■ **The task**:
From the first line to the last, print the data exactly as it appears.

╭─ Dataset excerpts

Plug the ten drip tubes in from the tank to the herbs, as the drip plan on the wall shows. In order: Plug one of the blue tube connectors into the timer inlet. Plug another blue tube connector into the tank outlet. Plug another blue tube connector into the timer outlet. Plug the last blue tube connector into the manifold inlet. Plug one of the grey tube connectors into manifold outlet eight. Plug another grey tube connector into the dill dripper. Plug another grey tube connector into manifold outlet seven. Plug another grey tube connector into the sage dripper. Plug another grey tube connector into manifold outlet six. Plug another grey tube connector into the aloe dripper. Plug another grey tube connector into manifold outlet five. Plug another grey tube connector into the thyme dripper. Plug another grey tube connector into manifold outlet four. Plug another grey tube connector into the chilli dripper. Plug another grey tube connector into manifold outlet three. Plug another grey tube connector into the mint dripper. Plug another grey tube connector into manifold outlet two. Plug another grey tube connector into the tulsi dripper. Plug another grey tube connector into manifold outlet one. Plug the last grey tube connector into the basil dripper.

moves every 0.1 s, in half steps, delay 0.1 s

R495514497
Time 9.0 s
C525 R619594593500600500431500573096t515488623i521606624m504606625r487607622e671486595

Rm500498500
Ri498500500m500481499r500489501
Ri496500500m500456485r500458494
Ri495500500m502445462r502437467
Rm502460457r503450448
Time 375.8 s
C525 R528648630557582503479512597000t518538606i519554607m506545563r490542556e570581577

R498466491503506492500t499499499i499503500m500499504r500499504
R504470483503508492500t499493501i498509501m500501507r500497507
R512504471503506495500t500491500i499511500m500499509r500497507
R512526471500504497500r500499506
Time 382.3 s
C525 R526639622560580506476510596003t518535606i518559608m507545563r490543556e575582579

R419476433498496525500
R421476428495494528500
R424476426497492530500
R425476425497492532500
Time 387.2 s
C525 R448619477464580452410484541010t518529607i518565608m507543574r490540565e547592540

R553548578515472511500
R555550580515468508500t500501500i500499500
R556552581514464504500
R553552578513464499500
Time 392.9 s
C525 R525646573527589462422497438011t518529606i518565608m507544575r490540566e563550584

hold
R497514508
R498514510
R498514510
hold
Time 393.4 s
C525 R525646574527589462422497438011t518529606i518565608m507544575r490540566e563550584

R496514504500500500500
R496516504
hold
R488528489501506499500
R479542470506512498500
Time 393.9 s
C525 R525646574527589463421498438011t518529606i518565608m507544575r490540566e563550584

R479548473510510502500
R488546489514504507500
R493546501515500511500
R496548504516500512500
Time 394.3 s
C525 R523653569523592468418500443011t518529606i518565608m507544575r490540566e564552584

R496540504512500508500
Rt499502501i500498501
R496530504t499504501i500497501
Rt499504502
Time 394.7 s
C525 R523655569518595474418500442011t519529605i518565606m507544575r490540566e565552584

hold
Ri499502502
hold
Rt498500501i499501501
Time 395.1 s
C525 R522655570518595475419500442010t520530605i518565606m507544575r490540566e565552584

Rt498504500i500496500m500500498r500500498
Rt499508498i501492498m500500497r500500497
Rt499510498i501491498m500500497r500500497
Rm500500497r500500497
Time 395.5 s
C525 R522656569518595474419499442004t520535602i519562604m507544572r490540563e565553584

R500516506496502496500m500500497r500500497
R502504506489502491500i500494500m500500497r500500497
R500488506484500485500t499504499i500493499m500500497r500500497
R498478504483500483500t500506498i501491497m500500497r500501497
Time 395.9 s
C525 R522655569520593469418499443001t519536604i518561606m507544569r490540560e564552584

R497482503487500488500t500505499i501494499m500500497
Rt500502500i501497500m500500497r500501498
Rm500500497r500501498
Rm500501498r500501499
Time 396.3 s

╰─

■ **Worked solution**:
Plug the ten drip tubes in from the tank to the herbs, as the drip plan on the wall shows. In order: Plug one of the blue tube connectors into the timer inlet. Plug another blue tube connector into the tank outlet. Plug another blue tube connector into the timer outlet. Plug the last blue tube connector into the manifold inlet. Plug one of the grey tube connectors into manifold outlet eight. Plug another grey tube connector into the dill dripper. Plug another grey tube connector into manifold outlet seven. Plug another grey tube connector into the sage dripper. Plug another grey tube connector into manifold outlet six. Plug another grey tube connector into the aloe dripper. Plug another grey tube connector into manifold outlet five. Plug another grey tube connector into the thyme dripper. Plug another grey tube connector into manifold outlet four. Plug another grey tube connector into the chilli dripper. Plug another grey tube connector into manifold outlet three. Plug another grey tube connector into the mint dripper. Plug another grey tube connector into manifold outlet two. Plug another grey tube connector into the tulsi dripper. Plug another grey tube connector into manifold outlet one. Plug the last grey tube connector into the basil dripper.

moves every 0.1 s, in half steps, delay 0.1 s

R495514497
Time 9.0 s
C525 R619594593500600500431500573096t515488623i521606624m504606625r487607622e671486595

Rm500498500
Ri498500500m500481499r500489501
Ri496500500m500456485r500458494
Ri495500500m502445462r502437467
Rm502460457r503450448
Time 375.8 s
C525 R528648630557582503479512597000t518538606i519554607m506545563r490542556e570581577

R498466491503506492500t499499499i499503500m500499504r500499504
R504470483503508492500t499493501i498509501m500501507r500497507
R512504471503506495500t500491500i499511500m500499509r500497507
R512526471500504497500r500499506
Time 382.3 s
C525 R526639622560580506476510596003t518535606i518559608m507545563r490543556e575582579

R419476433498496525500
R421476428495494528500
R424476426497492530500
R425476425497492532500
Time 387.2 s
C525 R448619477464580452410484541010t518529607i518565608m507543574r490540565e547592540

R553548578515472511500
R555550580515468508500t500501500i500499500
R556552581514464504500
R553552578513464499500
Time 392.9 s
C525 R525646573527589462422497438011t518529606i518565608m507544575r490540566e563550584

hold
R497514508
R498514510
R498514510
hold
Time 393.4 s
C525 R525646574527589462422497438011t518529606i518565608m507544575r490540566e563550584

R496514504500500500500
R496516504
hold
R488528489501506499500
R479542470506512498500
Time 393.9 s
C525 R525646574527589463421498438011t518529606i518565608m507544575r490540566e563550584

R479548473510510502500
R488546489514504507500
R493546501515500511500
R496548504516500512500
Time 394.3 s
C525 R523653569523592468418500443011t518529606i518565608m507544575r490540566e564552584

R496540504512500508500
Rt499502501i500498501
R496530504t499504501i500497501
Rt499504502
Time 394.7 s
C525 R523655569518595474418500442011t519529605i518565606m507544575r490540566e565552584

hold
Ri499502502
hold
Rt498500501i499501501
Time 395.1 s
C525 R522655570518595475419500442010t520530605i518565606m507544575r490540566e565552584

Rt498504500i500496500m500500498r500500498
Rt499508498i501492498m500500497r500500497
Rt499510498i501491498m500500497r500500497
Rm500500497r500500497
Time 395.5 s
C525 R522656569518595474419499442004t520535602i519562604m507544572r490540563e565553584

R500516506496502496500m500500497r500500497
R502504506489502491500i500494500m500500497r500500497
R500488506484500485500t499504499i500493499m500500497r500500497
R498478504483500483500t500506498i501491497m500500497r500501497
Time 395.9 s
C525 R522655569520593469418499443001t519536604i518561606m507544569r490540560e564552584

R497482503487500488500t500505499i501494499m500500497
Rt500502500i501497500m500500497r500501498
Rm500500497r500501498
Rm500501498r500501499
Time 396.3 s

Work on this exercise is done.